Grab, the Singapore-based ride-hailing firm, has joined forces with Mastercard to launch prepaid cards tailored to Southeast Asia, in a move widely viewed as the largest digital payments push in the region to date.

Southeast Asia is home to about 640 million people, yet card usage is low by international standards and it is estimated that 70% of the population are still unbanked.

With their new initiative, the two companies hope to leverage Grab’s 110 million users and Mastercard’s network of three million merchant outlets, Reuters reported.

Specifically, Grab will issue virtual and physical prepaid cards directly from its mobile app, allowing customers to top up their cards using cash via its network of drivers, agents and vendors on the GrabPay platform.

In addition, the cards can be used at any retailer in the world that accepts Mastercard transactions. According to Pymnts.com, that would enable GrabPay to become the first e-wallet from Southeast Asia to be accepted around the world.

“This partnership goes beyond Grab issuing prepaid cards and is a game-changer for Southeast Asia. We are the first e-wallet at scale from our region to be accepted worldwide,” said Reuben Lai, senior managing director of Grab Financial.

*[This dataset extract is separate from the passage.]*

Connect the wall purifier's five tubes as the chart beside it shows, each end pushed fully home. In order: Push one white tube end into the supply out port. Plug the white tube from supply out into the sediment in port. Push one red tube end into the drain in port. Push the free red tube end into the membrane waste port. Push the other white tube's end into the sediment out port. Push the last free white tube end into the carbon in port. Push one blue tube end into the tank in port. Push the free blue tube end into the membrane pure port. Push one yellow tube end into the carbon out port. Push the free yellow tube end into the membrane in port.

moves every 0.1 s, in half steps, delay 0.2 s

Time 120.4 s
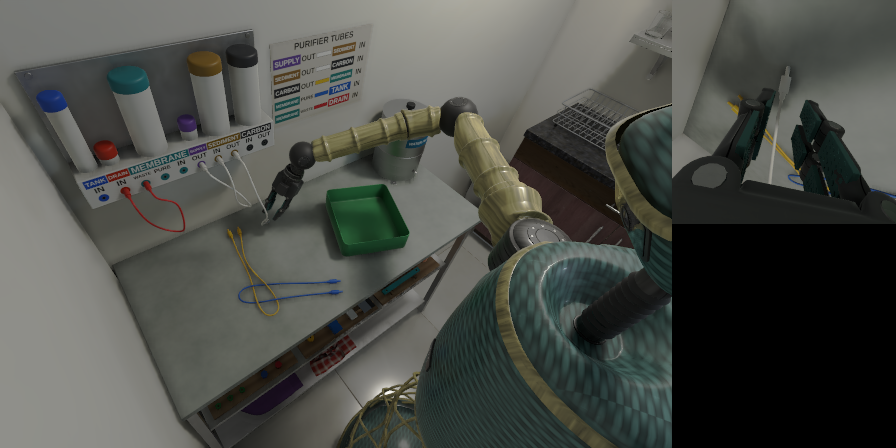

“Not only does this solidify Grab’s position as Southeast Asia’s undisputed fintech leader, but it also enables the region’s 400 million unbanked and underserved consumers to buy goods and services online – something that was previously limited to the less than 10% of Southeast Asians with a credit card.”

On top of extending their reach across the region, another advantage of the partnership is the significant amount of valuable consumer insights that the two companies will be able to collect, the Financial Times reported, especially since 200 million people are expected to enter the middle class by 2030.

As Grab’s Lai explained to TechCrunch in an interview: “We see GrabPay as a glue that goes across all the products we offer, and rewards our users for using them. GrabPay users spend two times more than regular users and they stay twice longer on our platform.”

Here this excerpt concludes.